My Name is Sarah

MY NAME IS SARAH. I am a quilt designer and the sewcial director of Sarah's Sewcial Lounge. I also have a business called Down Right Charming. I sell my quilts mostly on etsy and I make pillowcases to donate to patients in the hospital in memory of my friend Kristen Kirton. I am a young adult living with Down syndrome. I hope you enjoy reading about my life journey.

Monday, November 2, 2009

Special Needs Children Require Special Parents

A message from Joyce: Several weeks ago, August 21st to be exact, I wrote about a relative that was unhappy with a blogpost I had written and she called to let me know. That day, I felt many emotions. Mostly anger. But as time went on my anger turned to hurt. What the caller was really telling me is my feelings aren't important. What I was revealing in the original post was how I felt on a certain day. Shortly after Sarah's birth. I was trying to help my readers understand that those first few days, even weeks and months are hard. Very hard. And a whirl of emotions is involved. Yet, life has a way of working out. And twenty years later, life can be beautiful if you let it.

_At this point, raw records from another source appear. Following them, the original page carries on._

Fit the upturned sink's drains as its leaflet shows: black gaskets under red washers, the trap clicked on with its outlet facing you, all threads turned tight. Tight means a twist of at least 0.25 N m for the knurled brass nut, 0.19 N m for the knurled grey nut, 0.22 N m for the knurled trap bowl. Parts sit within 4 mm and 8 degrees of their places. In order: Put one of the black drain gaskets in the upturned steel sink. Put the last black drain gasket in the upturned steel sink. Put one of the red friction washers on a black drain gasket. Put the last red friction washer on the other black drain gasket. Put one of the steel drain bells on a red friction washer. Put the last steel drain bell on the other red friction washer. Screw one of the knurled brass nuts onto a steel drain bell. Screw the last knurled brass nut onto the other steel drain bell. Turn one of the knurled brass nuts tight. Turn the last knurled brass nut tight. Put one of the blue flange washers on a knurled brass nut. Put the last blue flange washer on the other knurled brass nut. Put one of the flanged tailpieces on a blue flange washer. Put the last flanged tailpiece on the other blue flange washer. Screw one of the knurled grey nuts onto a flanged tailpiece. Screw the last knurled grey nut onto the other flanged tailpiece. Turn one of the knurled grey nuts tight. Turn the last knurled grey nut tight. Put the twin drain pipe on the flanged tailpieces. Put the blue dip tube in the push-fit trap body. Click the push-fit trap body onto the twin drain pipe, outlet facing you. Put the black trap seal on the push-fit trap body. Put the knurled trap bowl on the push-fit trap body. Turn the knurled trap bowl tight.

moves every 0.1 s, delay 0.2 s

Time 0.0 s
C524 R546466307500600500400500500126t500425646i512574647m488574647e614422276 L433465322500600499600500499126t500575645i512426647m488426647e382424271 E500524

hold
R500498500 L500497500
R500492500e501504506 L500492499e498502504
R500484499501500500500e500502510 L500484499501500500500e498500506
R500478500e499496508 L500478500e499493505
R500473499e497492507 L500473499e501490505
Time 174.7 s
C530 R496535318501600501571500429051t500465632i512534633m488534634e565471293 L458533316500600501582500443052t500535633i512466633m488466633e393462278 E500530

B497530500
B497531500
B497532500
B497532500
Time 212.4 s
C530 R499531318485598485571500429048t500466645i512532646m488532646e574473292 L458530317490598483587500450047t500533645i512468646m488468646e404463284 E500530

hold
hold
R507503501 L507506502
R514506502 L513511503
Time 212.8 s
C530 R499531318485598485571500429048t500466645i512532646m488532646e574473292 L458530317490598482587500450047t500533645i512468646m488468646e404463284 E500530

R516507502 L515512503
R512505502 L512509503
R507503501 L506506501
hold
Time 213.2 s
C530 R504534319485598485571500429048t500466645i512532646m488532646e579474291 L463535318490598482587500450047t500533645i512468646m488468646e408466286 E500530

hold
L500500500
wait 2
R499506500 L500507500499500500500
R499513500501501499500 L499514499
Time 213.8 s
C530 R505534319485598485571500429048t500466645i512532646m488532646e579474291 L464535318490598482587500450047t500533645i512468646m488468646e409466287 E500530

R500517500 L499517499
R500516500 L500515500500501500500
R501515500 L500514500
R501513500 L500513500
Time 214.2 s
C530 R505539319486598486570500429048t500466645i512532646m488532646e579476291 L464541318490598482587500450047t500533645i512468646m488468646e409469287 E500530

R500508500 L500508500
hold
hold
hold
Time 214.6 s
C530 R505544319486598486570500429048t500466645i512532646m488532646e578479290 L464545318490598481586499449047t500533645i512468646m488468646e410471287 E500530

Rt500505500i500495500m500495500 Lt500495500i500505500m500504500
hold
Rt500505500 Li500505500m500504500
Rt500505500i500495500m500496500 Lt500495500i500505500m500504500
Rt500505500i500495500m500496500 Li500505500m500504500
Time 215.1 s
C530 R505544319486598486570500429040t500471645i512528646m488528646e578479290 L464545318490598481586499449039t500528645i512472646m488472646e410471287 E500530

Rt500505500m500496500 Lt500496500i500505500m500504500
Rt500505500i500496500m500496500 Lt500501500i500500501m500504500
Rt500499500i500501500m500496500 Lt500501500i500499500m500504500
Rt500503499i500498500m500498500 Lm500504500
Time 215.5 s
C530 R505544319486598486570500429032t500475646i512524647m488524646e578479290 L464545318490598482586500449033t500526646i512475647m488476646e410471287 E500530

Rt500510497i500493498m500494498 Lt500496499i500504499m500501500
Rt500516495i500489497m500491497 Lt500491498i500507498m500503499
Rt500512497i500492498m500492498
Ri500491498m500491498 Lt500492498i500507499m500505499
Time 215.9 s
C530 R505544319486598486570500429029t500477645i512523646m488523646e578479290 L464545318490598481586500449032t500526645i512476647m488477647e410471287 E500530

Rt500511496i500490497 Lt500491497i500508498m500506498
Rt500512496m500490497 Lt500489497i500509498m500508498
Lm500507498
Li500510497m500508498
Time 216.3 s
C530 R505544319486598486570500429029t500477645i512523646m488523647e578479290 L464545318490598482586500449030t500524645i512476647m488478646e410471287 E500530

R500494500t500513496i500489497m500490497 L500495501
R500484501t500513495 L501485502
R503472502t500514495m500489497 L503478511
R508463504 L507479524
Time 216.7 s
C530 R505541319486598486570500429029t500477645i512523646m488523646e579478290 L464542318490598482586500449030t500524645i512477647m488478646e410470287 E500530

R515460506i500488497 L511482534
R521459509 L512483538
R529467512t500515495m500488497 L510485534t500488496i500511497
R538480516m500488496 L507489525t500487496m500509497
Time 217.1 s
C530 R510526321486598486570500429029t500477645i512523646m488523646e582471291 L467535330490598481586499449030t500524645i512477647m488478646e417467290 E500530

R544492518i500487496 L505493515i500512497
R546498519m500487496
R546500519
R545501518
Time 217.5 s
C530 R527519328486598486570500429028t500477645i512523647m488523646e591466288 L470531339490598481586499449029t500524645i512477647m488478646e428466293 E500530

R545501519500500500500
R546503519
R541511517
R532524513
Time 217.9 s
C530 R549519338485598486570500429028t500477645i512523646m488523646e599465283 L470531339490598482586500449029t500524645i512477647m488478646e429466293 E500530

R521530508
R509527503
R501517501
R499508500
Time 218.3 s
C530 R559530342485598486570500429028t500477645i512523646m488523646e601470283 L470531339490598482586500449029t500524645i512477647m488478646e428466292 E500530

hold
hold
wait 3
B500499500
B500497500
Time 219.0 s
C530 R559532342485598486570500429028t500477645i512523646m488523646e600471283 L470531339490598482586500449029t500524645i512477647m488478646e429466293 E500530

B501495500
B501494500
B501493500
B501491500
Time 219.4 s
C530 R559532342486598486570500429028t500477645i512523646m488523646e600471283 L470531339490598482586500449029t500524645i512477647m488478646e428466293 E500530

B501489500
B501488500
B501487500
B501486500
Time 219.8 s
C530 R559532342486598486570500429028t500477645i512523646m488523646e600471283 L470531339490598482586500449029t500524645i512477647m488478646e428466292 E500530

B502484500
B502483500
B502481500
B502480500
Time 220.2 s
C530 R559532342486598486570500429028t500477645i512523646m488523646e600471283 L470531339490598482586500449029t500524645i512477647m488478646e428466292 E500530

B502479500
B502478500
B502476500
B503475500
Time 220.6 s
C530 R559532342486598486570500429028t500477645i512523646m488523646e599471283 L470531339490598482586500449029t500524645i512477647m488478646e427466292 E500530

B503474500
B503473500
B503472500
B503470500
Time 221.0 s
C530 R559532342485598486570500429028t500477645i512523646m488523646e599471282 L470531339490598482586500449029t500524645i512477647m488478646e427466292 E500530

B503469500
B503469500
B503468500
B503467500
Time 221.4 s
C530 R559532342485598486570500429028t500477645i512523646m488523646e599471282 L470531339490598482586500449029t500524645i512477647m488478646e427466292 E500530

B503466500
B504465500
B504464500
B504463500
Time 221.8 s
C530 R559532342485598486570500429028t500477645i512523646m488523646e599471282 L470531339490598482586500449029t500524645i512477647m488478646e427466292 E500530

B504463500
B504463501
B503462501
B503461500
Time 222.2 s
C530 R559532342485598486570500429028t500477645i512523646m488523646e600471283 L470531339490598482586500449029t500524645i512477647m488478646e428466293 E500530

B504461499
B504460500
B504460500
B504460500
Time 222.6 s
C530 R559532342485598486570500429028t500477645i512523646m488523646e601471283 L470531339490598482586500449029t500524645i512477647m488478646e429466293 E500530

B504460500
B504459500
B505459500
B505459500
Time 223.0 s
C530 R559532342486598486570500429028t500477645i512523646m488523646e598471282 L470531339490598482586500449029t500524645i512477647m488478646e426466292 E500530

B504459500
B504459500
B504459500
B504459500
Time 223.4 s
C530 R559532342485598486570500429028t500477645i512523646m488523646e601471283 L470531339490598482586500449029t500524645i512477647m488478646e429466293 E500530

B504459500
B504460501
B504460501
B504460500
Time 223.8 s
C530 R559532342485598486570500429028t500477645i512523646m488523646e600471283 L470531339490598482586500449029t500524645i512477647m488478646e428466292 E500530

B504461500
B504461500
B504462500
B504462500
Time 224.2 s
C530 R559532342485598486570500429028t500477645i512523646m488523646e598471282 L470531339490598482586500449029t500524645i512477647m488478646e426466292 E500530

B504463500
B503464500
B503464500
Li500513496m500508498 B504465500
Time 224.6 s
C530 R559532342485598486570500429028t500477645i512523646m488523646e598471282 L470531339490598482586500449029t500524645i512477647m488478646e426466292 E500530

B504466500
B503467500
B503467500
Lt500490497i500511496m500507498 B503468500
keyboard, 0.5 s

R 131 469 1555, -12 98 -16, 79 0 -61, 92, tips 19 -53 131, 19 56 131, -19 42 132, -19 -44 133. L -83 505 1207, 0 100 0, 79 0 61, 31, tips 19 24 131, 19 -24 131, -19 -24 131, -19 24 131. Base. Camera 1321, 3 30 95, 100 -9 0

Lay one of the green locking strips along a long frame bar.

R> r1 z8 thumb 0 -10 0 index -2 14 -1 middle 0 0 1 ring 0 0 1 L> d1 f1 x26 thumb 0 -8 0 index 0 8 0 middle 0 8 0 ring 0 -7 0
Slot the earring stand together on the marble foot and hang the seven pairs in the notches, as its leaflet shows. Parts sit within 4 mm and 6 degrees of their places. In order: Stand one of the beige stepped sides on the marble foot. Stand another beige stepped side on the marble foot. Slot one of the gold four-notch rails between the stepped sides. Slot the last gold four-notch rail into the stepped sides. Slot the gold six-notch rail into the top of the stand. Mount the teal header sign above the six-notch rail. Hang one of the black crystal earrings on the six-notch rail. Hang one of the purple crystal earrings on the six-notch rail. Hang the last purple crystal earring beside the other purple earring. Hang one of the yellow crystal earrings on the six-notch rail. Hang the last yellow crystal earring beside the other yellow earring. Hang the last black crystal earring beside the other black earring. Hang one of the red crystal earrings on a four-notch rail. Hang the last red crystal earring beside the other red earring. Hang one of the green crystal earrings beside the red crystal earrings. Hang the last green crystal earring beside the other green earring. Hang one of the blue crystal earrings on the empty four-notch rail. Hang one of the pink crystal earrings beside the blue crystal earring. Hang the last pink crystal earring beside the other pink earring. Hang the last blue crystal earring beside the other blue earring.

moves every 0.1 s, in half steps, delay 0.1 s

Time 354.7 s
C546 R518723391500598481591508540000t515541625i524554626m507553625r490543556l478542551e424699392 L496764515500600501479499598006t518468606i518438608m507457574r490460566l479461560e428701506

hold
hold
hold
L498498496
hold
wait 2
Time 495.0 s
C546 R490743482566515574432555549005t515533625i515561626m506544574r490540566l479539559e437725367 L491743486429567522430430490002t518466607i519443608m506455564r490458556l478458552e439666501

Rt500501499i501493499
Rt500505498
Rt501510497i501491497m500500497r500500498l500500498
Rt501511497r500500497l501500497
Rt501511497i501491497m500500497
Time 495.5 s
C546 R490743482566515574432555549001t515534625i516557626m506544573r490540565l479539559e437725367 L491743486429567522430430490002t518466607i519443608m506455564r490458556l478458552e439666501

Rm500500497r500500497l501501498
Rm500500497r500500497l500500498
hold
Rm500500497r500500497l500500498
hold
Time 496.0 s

A week or so ago my husband had another conversation with her and again she questioned why I needed to write about what I did. Why did I even need to write about twenty years ago, she wanted to know? The short answer is because I felt like it. Not to mention this is my blog, my and Sarah's blog and we can write about anything we want to. But I don't usually take the short route. My mojo is to take the longer road. To delve into the situation and look for the good that can come out of it. What was the real issue here?

Then last Thursday when I sat down to read the newspaper, this was the headline to the Dear Abby column, " SPECIAL NEEDS CHILDREN REQUIRE SPECIAL PARENTS" Although I might not totally agree with the wording of the heading, the letters that day were directed at an Aunt who had written to Abby complaining about her sister who has a child with Autism and not liking her lack of help in a project the Aunt thought she should be involved in. I remember reading that. It wasn't too much before my dreaded phone call. I'm sure the writer thought that Abby was going to agree with her and say, "Yea, your right. Instead she told the Aunt that she needed to cut her sister some slack as parenting a child with special needs is not easy. "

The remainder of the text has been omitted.